A 8h06, quand sa porte a claqué, Madame Laure trottine dans le couloir. « Clac clac clac clac » racontent les escarpins, répétant ce qu’a dit la porte. Un tintement de clefs l’accompagne. Les voisins rarement croisés se réduisent parfois à cela : une succession de sons bien définie. Ainsi, les précédents locataires n’étaient-ils pour moi qu’un lied à deux voix pour bichons maltais, suivi d’un beuglement : « vos gueules ! »
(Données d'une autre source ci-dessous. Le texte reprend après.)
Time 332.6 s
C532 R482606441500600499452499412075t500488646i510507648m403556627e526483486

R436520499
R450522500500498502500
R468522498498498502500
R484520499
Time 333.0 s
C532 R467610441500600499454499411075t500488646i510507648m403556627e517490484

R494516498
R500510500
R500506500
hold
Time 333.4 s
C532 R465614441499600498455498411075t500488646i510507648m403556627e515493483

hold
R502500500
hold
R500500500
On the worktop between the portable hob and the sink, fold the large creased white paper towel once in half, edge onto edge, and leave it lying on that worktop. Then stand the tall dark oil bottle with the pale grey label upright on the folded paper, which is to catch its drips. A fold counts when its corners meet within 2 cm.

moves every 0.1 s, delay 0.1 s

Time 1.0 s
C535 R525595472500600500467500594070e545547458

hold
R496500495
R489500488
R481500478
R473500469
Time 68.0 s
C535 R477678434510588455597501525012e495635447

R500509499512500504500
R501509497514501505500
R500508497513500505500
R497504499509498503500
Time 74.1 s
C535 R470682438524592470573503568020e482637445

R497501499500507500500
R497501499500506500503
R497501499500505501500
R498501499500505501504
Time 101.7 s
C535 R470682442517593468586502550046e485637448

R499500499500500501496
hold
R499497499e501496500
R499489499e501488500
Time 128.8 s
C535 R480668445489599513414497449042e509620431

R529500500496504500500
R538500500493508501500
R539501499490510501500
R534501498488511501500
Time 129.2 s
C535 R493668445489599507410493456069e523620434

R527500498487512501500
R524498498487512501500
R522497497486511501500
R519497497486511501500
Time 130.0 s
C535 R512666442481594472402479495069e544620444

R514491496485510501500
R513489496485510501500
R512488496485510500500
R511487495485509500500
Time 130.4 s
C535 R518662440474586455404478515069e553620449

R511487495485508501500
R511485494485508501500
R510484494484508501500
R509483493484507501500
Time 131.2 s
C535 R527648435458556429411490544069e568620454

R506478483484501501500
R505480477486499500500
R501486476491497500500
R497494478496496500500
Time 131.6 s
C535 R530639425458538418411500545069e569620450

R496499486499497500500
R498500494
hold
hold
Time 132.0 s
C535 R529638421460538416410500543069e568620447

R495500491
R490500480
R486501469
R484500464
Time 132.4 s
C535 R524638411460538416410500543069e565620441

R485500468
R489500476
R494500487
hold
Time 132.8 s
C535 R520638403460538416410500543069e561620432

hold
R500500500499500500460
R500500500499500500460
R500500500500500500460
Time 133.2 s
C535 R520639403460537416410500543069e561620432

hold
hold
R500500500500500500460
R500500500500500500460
A 8h20, le petit monsieur à veste élimée descend la rue de la République et s’aplatit contre les murs pour ne pas gêner les voitures. 8h50 : on le retrouve à l’identique deux kilomètres plus bas, dans cette même rue qui veine toute la bourgade. Quelquefois, il s’arrête et reste là plusieurs minutes, le regard porté loin, avec l’air d’attendre quelqu’un. Comme il n’arrive jamais personne, le petit monsieur finit par s’éloigner.
Aux alentours de 12h30, Elisabeth promène son cavalier king charles. On dirait qu’à chaque pas elle enjambe quelque chose. Elisabeth est employée de mairie. On m’a prévenue – mais pas dès le départ – que sa mémoire vacille un peu. Passé le seuil de son bureau, elle ne reconnait plus personne. Elle ne pense pas non plus à saluer les usagers auxquels elle est censée répondre, ce qui ne va pas sans occasionner des malentendus. Impossible de croiser son regard. Tout le monde dit qu’elle a les yeux dans le vide ; c’est faux : elle regarde ses pensées.
Elisabeth, quand elle passe devant la fenêtre dans son k-way beige avec son chien au bout d’une laisse, signale sans le savoir qu’il reste dix minutes avant d’aller faire bouillir de l’eau pour le thé.